Thrilling, Urgent, Riveting: A WORSHIP CREDO
I believe that every Sunday – Sunday after Sunday after Sunday – it is the responsibility of worship leaders to bring people to faith, anticipating either that they lost their faith sometime during the previous week … or never had it at all.
I believe that the majority of those who visit our sanctuary for worship know only the barest minimum about the Christian faith – its traditions, texts, histories, current manifestations. We are here to invite them to overcome their fear of entertaining the claim of God on their lives.
I believe worship is not a benign activity but is intended to radicalize us and form us into followers of Jesus. It will promote the Christian life as urgent, charged, and consequential.
I believe worship is a rehearsal for heaven – that we are practicing the singing, eating, fellowship, joy, and praying that we will be doing in eternity. And so, our liturgical efforts had better be good.
I believe worship should be thrillingly different than our oft-times prosaic lives – that the opening of worship, including Words of Welcome, signal that we have crossed over into time that is deep, beautiful, dangerous, and sacred.
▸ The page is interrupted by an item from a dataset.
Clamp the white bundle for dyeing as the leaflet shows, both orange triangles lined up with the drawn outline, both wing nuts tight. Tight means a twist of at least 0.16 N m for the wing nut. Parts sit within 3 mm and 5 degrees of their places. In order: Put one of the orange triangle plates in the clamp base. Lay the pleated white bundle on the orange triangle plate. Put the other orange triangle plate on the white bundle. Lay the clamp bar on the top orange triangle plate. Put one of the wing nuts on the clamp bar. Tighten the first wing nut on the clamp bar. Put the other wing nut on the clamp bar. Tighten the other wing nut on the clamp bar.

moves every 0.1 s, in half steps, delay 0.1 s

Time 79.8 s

I believe Jesus was exciting and that to follow him – to be near him, to hear him, watch him, experience him – was to feel the excitement of living in the presence of God. And it can still be.
I believe that worship should engage our whole beings – body, soul, and intellect – and that sights, colors, sounds, tastes, smells, and movement help us embody the experience of praising God.
I believe the spoken word (calls, prayers, scripture, sermon) should be as wonderfully wrought as the musical selections – thus planned, practiced, and rehearsed with care.
I believe in liturgical choreography that is meaningful, elegant, and liminal.
I believe scripture readers can deepen their own faith – even discover it – in the act of preparing to present biblical passages on Sunday morning.
I believe once upon a time when our Bible stories circulated in oral tradition they were so pungent, so alive and compelling that to tell them was to bring people to faith. Therefore, the presentation of scripture texts should be a highlight of any service of worship that carries us into the presence of God.
I believe that if J.K. Rowling, Barbara Brown Taylor, and Walter Brueggemann have to submit their written works to editors, then preachers should too.
I believe it is given to us to handle the mysteries of life and death, time and eternity, spirit and flesh, good and evil. Therefore, a sanctuary filled with worshippers should be profoundly engaging and riveting.